India’s renewable sector has long struggled with a sizeable gap between awarded and commissioned capacity. Delayed PPAs, land acquisition bottlenecks, transmission shortages and shifting tariff expectations have left roughly 45GW of awarded renewable capacity stalled or delayed.
Ironically, ultra-competitive pricing may itself have contributed to the problem. Falling tariffs encouraged DISCOMs to delay procurement in anticipation of even lower prices in subsequent auctions.
Hybridisation could help change that dynamic.
According to Prajapati, policymakers are now exploring relief mechanisms that would allow stalled standalone renewable projects to integrate storage, secure commissioning deadline extensions or exit projects cleanly if required.
At the same time, SECI is redesigning procurement around actual buyer demand.
Rather than floating generic tenders and searching for buyers later, recent procurement models involve aggregating demand from DISCOMs and commercial and industrial (C&I) customers first, then structuring projects around specific supply requirements.
This approach could significantly reduce stranded asset risk while improving visibility for developers and financiers.
Dispatchability: The new benchmark
The broader implication is clear: India is redesigning its renewable architecture around dispatchability.
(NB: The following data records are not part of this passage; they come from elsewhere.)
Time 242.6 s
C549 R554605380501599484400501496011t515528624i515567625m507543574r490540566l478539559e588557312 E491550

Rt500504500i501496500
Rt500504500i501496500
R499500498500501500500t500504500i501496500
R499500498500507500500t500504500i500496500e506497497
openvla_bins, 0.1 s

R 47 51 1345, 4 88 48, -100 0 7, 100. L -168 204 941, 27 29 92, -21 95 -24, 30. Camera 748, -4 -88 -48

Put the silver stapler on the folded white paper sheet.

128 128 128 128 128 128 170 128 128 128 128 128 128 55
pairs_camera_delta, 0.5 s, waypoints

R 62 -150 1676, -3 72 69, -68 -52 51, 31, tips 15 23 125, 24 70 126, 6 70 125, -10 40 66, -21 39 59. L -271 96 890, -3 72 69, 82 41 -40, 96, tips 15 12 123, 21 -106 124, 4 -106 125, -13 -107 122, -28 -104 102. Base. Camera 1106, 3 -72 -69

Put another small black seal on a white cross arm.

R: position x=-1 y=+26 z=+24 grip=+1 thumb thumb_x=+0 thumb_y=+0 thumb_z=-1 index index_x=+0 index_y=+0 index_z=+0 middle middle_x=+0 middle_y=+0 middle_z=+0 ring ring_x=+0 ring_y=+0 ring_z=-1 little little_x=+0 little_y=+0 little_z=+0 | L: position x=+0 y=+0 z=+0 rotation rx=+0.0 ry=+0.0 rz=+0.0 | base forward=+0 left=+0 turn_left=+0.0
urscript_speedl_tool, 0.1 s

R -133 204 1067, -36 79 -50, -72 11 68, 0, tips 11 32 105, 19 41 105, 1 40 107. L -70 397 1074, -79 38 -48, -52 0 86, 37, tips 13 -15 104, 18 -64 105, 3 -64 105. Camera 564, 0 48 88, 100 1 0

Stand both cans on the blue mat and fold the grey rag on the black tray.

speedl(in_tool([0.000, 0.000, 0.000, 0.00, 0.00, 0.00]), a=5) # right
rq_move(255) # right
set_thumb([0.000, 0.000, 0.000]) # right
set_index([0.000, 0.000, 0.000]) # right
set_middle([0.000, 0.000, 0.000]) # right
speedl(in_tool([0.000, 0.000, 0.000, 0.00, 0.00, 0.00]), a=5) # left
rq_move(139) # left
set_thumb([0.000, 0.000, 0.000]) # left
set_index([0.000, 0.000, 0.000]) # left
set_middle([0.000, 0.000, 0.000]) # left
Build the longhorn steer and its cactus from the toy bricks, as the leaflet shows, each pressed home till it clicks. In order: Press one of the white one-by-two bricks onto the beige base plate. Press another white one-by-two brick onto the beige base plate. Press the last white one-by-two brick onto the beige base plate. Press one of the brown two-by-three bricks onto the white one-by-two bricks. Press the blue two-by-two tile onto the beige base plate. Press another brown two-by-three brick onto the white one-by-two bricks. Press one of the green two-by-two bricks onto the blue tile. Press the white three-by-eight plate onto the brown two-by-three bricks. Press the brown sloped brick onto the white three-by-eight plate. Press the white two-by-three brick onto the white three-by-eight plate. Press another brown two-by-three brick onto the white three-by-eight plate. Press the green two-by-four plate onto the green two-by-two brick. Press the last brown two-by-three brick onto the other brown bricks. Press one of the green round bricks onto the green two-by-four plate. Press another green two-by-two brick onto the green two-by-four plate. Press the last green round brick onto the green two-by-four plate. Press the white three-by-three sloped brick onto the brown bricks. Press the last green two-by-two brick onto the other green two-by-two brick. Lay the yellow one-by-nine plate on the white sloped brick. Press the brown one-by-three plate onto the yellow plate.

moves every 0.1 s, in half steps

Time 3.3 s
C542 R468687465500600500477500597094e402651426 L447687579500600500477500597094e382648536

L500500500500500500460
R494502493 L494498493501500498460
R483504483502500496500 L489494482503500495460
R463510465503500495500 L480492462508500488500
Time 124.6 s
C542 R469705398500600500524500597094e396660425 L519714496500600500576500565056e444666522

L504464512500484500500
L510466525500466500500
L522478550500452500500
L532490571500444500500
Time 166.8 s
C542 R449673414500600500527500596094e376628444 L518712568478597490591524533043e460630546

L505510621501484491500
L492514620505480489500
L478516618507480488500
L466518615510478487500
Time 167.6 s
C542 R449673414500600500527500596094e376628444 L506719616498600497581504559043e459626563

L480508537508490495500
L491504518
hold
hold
That does not necessarily mean standalone solar disappears. Existing fixed-rate PPAs continue to shield many operating projects from merchant market volatility, and solar will remain the cheapest source of electricity generation in India.
But the role of standalone solar is changing.
Increasingly, solar alone may no longer satisfy what utilities actually want to procure: firm, schedulable and flexible power.
Prajapati compares the transition to conventional generation assets.
“A hydro plant is evaluated together with its reservoir, and a thermal plant with its coal storage,” he says. “For solar and wind, the raw material is sunlight and wind, which you cannot control. Storage becomes the enabler that makes these assets dispatchable.”
That framing may ultimately define India’s next energy transition phase.
The first chapter of India’s solar boom was about proving renewables could be cheap. The next chapter will determine whether they can reliably power one of the world’s fastest-growing electricity systems.
And in that future, standalone solar may no longer be enough.